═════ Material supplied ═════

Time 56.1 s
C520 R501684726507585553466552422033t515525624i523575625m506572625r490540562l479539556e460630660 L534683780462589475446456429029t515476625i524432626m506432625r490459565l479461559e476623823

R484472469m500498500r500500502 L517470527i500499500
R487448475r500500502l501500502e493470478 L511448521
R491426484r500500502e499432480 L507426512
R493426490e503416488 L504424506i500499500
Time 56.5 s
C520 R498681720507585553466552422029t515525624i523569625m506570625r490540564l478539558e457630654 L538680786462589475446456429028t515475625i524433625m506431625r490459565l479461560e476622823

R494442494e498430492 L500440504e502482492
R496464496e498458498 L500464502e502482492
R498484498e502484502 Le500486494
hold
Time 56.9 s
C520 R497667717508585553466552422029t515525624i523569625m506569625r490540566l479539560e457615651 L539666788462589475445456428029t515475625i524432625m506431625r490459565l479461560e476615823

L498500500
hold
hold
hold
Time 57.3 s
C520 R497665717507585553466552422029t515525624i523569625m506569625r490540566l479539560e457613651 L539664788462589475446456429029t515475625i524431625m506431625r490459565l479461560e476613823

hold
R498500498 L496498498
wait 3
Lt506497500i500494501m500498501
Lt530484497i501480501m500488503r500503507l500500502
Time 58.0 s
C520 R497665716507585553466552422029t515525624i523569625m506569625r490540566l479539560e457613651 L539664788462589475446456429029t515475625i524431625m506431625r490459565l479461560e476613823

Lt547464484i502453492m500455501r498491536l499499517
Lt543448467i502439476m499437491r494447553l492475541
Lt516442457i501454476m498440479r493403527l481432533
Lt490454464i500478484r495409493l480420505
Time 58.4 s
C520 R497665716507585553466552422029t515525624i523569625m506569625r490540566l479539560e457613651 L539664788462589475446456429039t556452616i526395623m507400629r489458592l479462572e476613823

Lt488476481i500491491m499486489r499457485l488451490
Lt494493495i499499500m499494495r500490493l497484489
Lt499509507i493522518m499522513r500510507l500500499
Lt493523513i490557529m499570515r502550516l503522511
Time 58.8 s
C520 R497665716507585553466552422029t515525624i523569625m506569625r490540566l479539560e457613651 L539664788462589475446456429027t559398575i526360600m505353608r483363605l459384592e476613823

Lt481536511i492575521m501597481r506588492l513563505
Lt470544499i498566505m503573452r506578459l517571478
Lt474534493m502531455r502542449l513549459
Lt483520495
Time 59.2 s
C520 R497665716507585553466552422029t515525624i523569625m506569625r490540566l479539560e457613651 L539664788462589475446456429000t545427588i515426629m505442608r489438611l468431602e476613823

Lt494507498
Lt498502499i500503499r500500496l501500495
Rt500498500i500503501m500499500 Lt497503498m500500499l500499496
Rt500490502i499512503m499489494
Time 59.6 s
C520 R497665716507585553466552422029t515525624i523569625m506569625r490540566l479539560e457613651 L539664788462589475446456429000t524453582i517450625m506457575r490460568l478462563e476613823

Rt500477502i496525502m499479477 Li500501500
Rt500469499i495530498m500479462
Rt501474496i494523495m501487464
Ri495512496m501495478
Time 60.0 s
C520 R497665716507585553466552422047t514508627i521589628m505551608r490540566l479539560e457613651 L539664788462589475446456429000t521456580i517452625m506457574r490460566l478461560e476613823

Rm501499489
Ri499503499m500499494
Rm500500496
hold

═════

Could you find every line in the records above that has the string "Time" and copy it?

Time 56.1 s
Time 56.5 s
Time 56.9 s
Time 57.3 s
Time 58.0 s
Time 58.4 s
Time 58.8 s
Time 59.2 s
Time 59.6 s
Time 60.0 s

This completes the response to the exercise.